How to embrace conflict as a leader

The speed of your success as a leader will be determined by your ability to have difficult conversations. What many leaders don’t realise, or perhaps ignore, is that managing an individual includes having difficult conversations and managing conflict. No matter how high your emotional intelligence (EQ) is, you won’t agree with everyone. It is your level of EQ however, that will determine what you do about it. Someone with high EQ doesn’t run away from conflict, nor do they needlessly create it. Instead, they recognise its signs, step into it and manage it in a way that moves everyone forward.

If engaging in conflict is hard for you, here are some strategies to consider so that you can embrace the challenge and address conflict and difficult conversations head on.

Pause
Instead of avoiding a situation you know will lead to conflict, take a time out and give yourself space to think about how to manage it. Make a plan. Avoiding conflict doesn’t mean you have to run straight into it. Work out the steps you need to take to have a conversation and consider the benefits of coming out the other side of it.

Be open
Approach a difficult conversation without tying yourself to the outcome. It’s okay to have an idea about what you want from the conversation. In fact, I’d suggest you’d want to consider that in advance. But rather than tying yourself to a conclusion, go into the meeting with curiosity.

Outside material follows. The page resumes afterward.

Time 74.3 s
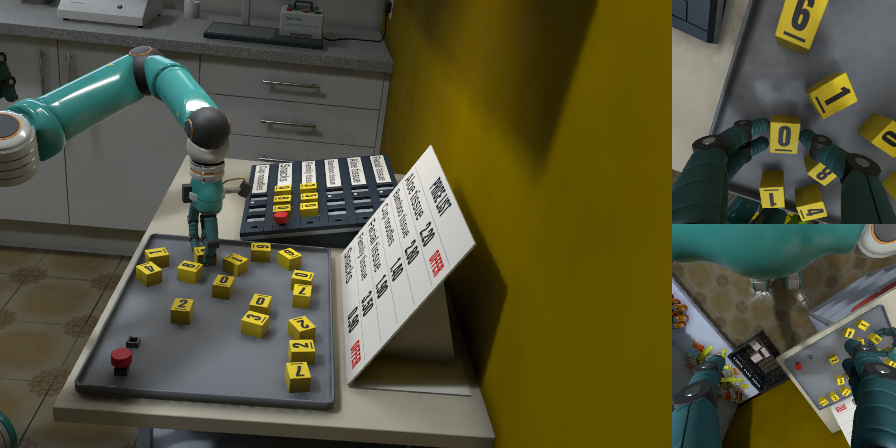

Leverage your high EQ areas
Use other areas of emotional intelligence such as social awareness and get curious about the other person you are in conflict with. Explore areas where you might connect and start to build that bridge. Look to your empathy and compassion and rather than get sucked into reacting to what is being said, pause and consider where the other person may be coming from.

Treat it as a negotiation
Consider it an opportunity to flex your negotiation skills. What do you really want from the conversation or situation? What are you willing to compromise on? How can you meet the other person where they are? Be respectful and listen to what they are telling you. What are they really saying? How can you help? Consider how you make the situation a win win for both participants.

Adapt your style
Conflict often happens between people who have different approaches and communicate differently. Some may prefer to communicate in a very direct way. They come from a place of efficiency and they appreciate people getting to the point quickly. Other people are more relationship driven so when they engage, they make take more time to get to the point, looking first to build a connection. One way isn’t better than another, they are just different, but you can see how communication between these two types might create conflict. When you become aware of people’s different communication styles, you can learn to adapt your behaviour in a way that better suits your interaction. Employing assessments like DISC are great for defining communication preferences.

Quote

"No matter how high your emotional intelligence (EQ) is, you won’t agree with everyone."